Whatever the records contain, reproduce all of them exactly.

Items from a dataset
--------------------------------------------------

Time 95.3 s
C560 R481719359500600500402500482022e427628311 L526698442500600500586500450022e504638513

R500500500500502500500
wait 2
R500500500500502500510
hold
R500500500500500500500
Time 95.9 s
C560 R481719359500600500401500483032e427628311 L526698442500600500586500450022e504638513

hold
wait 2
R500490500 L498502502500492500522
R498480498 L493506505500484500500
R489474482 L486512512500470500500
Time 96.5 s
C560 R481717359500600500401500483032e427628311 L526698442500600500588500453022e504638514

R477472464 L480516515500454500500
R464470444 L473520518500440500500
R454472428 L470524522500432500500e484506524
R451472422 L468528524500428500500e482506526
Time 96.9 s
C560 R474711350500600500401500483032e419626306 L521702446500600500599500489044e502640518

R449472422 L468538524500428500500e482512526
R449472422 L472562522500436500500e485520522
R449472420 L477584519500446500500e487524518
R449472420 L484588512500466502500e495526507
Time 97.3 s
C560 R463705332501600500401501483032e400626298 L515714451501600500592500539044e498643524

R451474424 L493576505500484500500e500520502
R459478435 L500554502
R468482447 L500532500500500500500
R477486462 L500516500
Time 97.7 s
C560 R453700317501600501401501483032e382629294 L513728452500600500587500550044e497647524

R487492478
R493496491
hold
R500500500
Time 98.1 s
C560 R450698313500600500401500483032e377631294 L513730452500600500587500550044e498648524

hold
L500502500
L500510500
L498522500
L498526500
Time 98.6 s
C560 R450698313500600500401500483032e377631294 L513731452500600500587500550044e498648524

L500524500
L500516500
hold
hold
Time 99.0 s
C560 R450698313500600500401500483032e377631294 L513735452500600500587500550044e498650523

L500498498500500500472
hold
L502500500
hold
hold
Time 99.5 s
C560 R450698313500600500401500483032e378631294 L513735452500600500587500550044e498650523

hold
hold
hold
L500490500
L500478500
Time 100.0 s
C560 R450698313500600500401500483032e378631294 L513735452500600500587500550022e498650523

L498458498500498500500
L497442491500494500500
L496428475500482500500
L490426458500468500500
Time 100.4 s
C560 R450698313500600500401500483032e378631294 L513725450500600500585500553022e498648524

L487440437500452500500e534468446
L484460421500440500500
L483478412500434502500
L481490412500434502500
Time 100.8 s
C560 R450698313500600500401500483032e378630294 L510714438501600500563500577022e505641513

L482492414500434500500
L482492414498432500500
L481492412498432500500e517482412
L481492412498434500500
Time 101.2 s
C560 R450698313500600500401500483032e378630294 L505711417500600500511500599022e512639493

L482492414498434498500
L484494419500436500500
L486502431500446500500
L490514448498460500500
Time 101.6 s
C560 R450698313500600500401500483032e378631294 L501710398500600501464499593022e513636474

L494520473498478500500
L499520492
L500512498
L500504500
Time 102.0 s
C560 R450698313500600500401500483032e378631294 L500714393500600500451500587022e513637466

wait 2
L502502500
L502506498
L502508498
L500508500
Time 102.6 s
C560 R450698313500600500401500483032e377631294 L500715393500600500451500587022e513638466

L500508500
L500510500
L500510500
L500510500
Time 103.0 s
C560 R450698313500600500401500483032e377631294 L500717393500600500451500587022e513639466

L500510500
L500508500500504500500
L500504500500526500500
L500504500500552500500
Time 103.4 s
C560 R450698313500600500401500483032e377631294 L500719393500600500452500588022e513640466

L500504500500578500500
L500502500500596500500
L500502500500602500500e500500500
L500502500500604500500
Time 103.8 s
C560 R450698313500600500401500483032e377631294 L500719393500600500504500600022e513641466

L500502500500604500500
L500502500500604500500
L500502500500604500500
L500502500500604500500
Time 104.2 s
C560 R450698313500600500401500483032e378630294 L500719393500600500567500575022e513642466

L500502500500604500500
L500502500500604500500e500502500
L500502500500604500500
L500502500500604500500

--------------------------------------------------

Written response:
Time 95.3 s
C560 R481719359500600500402500482022e427628311 L526698442500600500586500450022e504638513

R500500500500502500500
wait 2
R500500500500502500510
hold
R500500500500500500500
Time 95.9 s
C560 R481719359500600500401500483032e427628311 L526698442500600500586500450022e504638513

hold
wait 2
R500490500 L498502502500492500522
R498480498 L493506505500484500500
R489474482 L486512512500470500500
Time 96.5 s
C560 R481717359500600500401500483032e427628311 L526698442500600500588500453022e504638514

R477472464 L480516515500454500500
R464470444 L473520518500440500500
R454472428 L470524522500432500500e484506524
R451472422 L468528524500428500500e482506526
Time 96.9 s
C560 R474711350500600500401500483032e419626306 L521702446500600500599500489044e502640518

R449472422 L468538524500428500500e482512526
R449472422 L472562522500436500500e485520522
R449472420 L477584519500446500500e487524518
R449472420 L484588512500466502500e495526507
Time 97.3 s
C560 R463705332501600500401501483032e400626298 L515714451501600500592500539044e498643524

R451474424 L493576505500484500500e500520502
R459478435 L500554502
R468482447 L500532500500500500500
R477486462 L500516500
Time 97.7 s
C560 R453700317501600501401501483032e382629294 L513728452500600500587500550044e497647524

R487492478
R493496491
hold
R500500500
Time 98.1 s
C560 R450698313500600500401500483032e377631294 L513730452500600500587500550044e498648524

hold
L500502500
L500510500
L498522500
L498526500
Time 98.6 s
C560 R450698313500600500401500483032e377631294 L513731452500600500587500550044e498648524

L500524500
L500516500
hold
hold
Time 99.0 s
C560 R450698313500600500401500483032e377631294 L513735452500600500587500550044e498650523

L500498498500500500472
hold
L502500500
hold
hold
Time 99.5 s
C560 R450698313500600500401500483032e378631294 L513735452500600500587500550044e498650523

hold
hold
hold
L500490500
L500478500
Time 100.0 s
C560 R450698313500600500401500483032e378631294 L513735452500600500587500550022e498650523

L498458498500498500500
L497442491500494500500
L496428475500482500500
L490426458500468500500
Time 100.4 s
C560 R450698313500600500401500483032e378631294 L513725450500600500585500553022e498648524

L487440437500452500500e534468446
L484460421500440500500
L483478412500434502500
L481490412500434502500
Time 100.8 s
C560 R450698313500600500401500483032e378630294 L510714438501600500563500577022e505641513

L482492414500434500500
L482492414498432500500
L481492412498432500500e517482412
L481492412498434500500
Time 101.2 s
C560 R450698313500600500401500483032e378630294 L505711417500600500511500599022e512639493

L482492414498434498500
L484494419500436500500
L486502431500446500500
L490514448498460500500
Time 101.6 s
C560 R450698313500600500401500483032e378631294 L501710398500600501464499593022e513636474

L494520473498478500500
L499520492
L500512498
L500504500
Time 102.0 s
C560 R450698313500600500401500483032e378631294 L500714393500600500451500587022e513637466

wait 2
L502502500
L502506498
L502508498
L500508500
Time 102.6 s
C560 R450698313500600500401500483032e377631294 L500715393500600500451500587022e513638466

L500508500
L500510500
L500510500
L500510500
Time 103.0 s
C560 R450698313500600500401500483032e377631294 L500717393500600500451500587022e513639466

L500510500
L500508500500504500500
L500504500500526500500
L500504500500552500500
Time 103.4 s
C560 R450698313500600500401500483032e377631294 L500719393500600500452500588022e513640466

L500504500500578500500
L500502500500596500500
L500502500500602500500e500500500
L500502500500604500500
Time 103.8 s
C560 R450698313500600500401500483032e377631294 L500719393500600500504500600022e513641466

L500502500500604500500
L500502500500604500500
L500502500500604500500
L500502500500604500500
Time 104.2 s
C560 R450698313500600500401500483032e378630294 L500719393500600500567500575022e513642466

L500502500500604500500
L500502500500604500500e500502500
L500502500500604500500
L500502500500604500500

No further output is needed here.